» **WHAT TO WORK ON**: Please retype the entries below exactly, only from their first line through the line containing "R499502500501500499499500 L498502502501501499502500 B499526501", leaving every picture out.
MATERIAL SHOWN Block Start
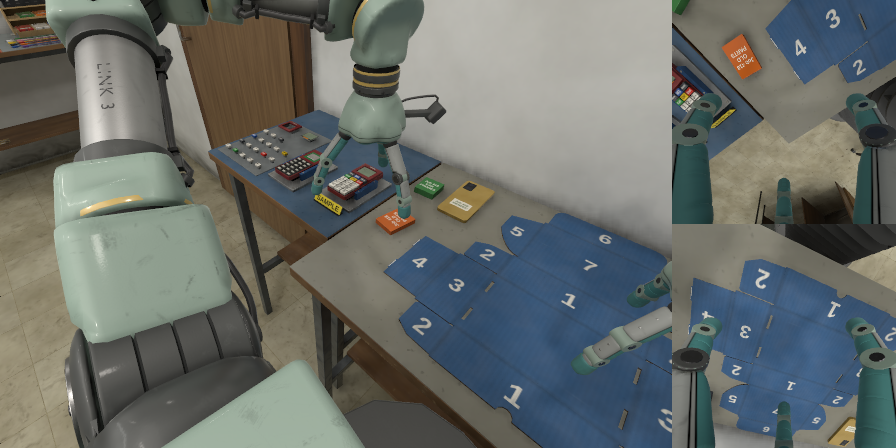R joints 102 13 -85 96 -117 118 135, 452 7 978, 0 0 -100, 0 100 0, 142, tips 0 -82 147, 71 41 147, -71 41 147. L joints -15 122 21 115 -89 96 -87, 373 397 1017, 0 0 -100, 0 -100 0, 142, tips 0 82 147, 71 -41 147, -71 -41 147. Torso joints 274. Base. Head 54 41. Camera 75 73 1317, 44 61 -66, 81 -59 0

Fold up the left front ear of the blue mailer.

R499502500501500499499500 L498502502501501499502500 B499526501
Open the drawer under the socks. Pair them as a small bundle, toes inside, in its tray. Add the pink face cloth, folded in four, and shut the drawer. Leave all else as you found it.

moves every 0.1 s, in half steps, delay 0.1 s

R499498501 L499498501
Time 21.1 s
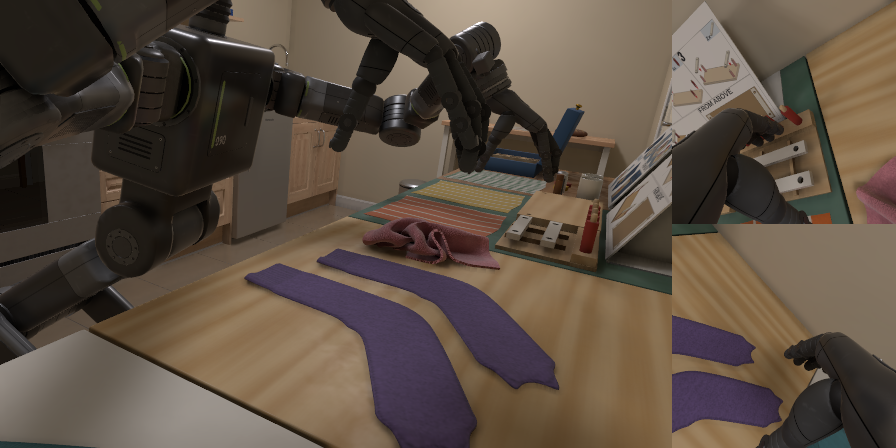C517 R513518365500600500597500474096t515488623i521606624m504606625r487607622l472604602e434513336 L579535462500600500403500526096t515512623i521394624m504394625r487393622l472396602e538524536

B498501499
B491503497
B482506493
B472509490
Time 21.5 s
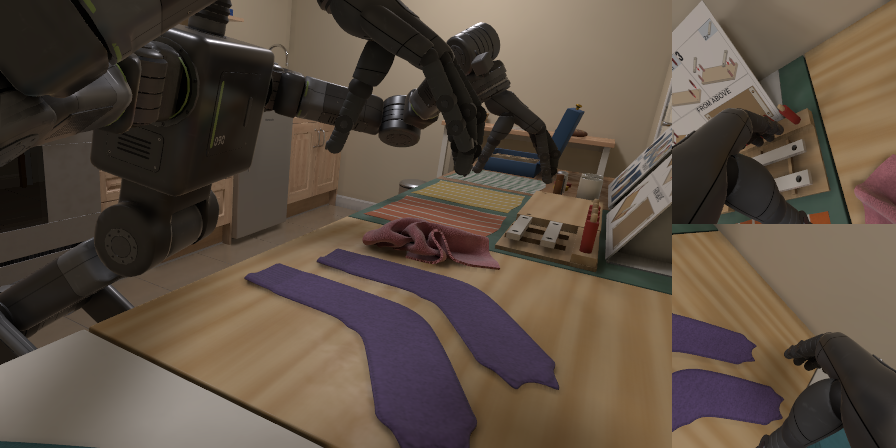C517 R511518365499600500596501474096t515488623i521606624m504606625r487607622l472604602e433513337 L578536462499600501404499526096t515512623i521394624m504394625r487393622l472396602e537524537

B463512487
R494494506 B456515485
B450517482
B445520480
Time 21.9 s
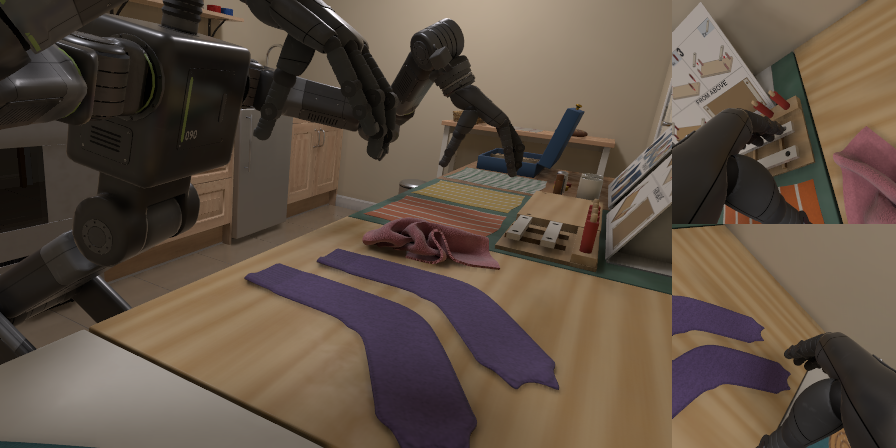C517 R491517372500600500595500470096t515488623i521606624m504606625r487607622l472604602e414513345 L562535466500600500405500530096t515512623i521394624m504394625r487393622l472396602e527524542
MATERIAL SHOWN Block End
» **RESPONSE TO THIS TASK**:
R joints 102 13 -85 96 -117 118 135, 452 7 978, 0 0 -100, 0 100 0, 142, tips 0 -82 147, 71 41 147, -71 41 147. L joints -15 122 21 115 -89 96 -87, 373 397 1017, 0 0 -100, 0 -100 0, 142, tips 0 82 147, 71 -41 147, -71 -41 147. Torso joints 274. Base. Head 54 41. Camera 75 73 1317, 44 61 -66, 81 -59 0

Fold up the left front ear of the blue mailer.

R499502500501500499499500 L498502502501501499502500 B499526501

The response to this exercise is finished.